In a more recent example, New York Atty. Gen. Eliot Spitzer filed a lawsuit this month accusing the British drug maker GlaxoSmithKline of suppressing the publication of studies suggesting that its antidepressant drug Paxil could lead some adolescents to harm themselves. Spitzer relied on a New York law against misrepresentation by manufacturers.
There’s also a federal law that supposedly requires researchers to register clinical trials of drugs for serious or life-threaten- ing conditions in a federal database, clinicaltrials.gov. According to a study in the British Medical Journal, however, U.S. companies post only half of their eligible trials.
Drug company funding has led to plenty of medical breakthroughs, and there is always the possibility that being required to publish negative results would discourage financing of some research.

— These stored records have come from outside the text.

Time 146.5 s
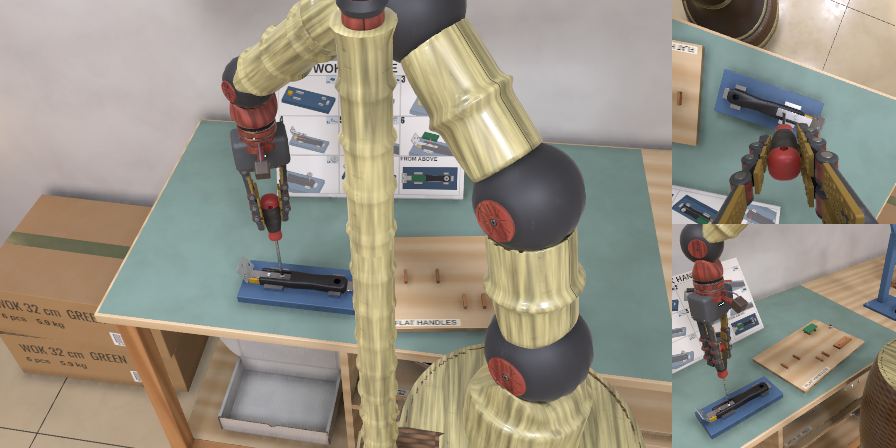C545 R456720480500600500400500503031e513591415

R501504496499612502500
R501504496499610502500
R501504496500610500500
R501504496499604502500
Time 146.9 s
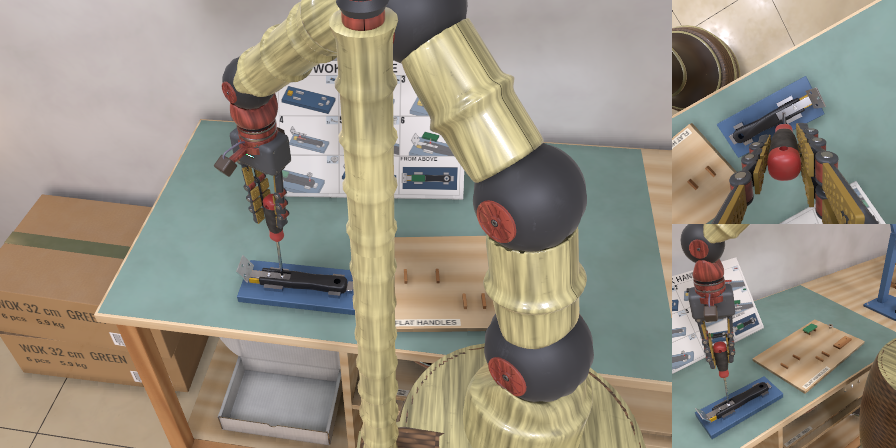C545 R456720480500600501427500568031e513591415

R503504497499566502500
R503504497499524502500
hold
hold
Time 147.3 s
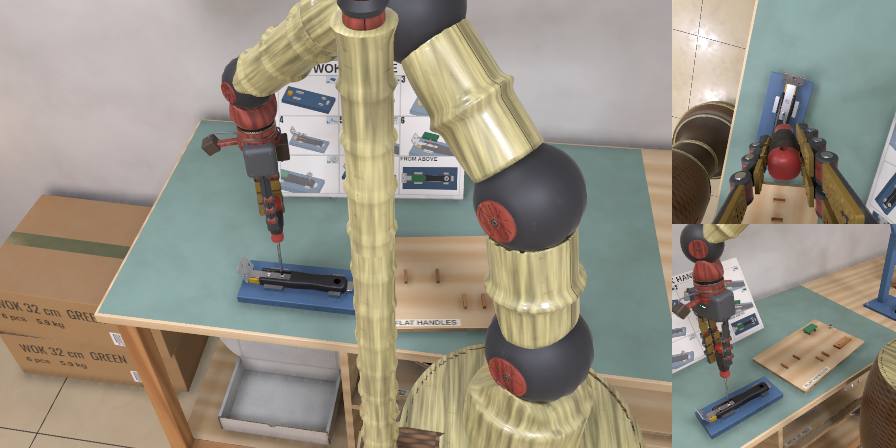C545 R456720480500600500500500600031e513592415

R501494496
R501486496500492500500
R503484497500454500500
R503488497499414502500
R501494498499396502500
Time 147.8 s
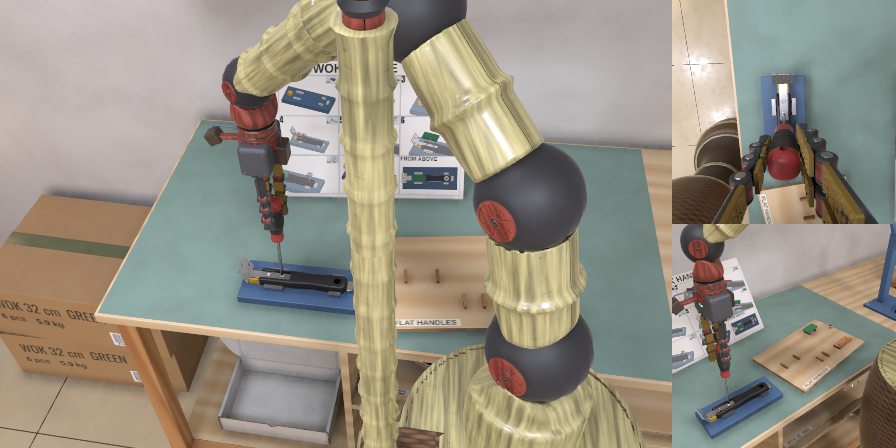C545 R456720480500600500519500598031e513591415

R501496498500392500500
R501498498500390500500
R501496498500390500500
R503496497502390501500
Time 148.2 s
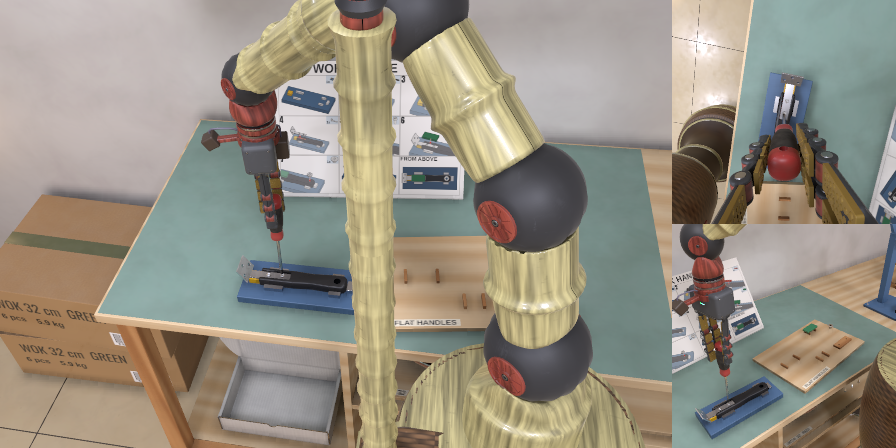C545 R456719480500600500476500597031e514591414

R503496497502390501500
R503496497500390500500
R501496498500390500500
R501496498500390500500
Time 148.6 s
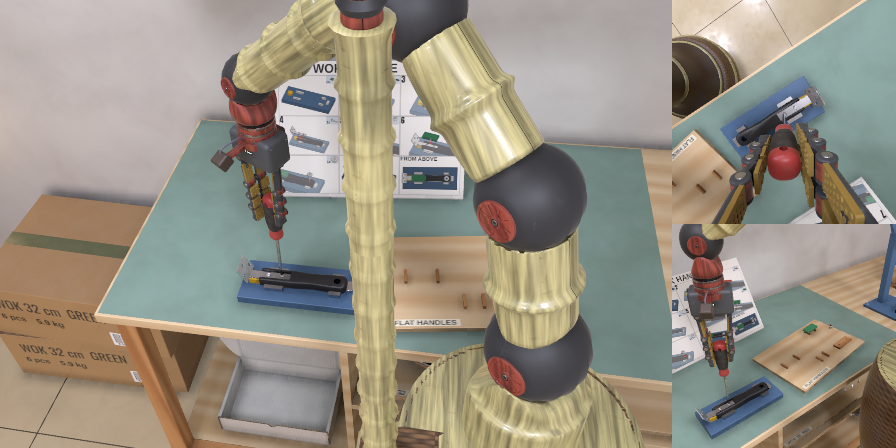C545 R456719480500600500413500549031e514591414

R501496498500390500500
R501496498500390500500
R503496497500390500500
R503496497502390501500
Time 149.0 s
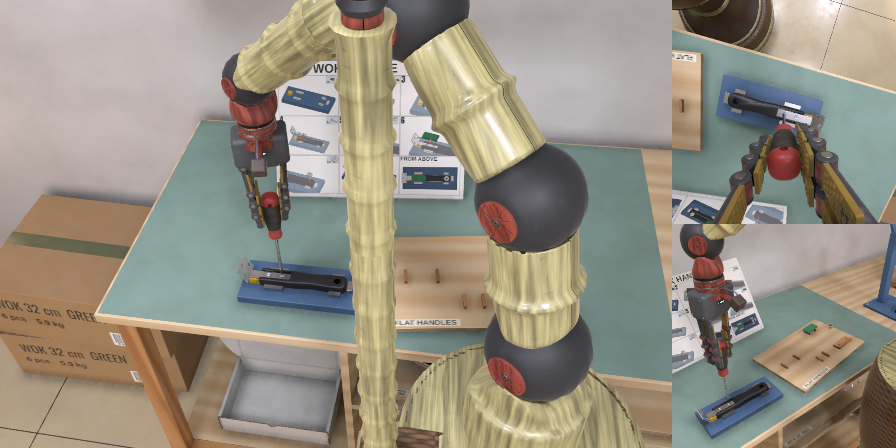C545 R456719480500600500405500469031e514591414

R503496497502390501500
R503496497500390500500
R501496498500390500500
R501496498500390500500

Drug research in the United States is also hampered not only because some drug risks are ignored or underplayed but because others are overplayed.
This is partly the result of excessive regulation (a problem that has been greatly mitigated in recent years, thanks to AIDS activists), because of America’s unique dog-sue- dog litigation culture and because of something in our national psyche that assumes that small risks must produce bad outcomes.
A new flood of information about drugs that don’t work or actually cause harm is likely to make this tendency worse, not better. But patients have the right to know what the drug companies know about products that consumers are induced to buy -- even if the public misuses this information to its own detriment.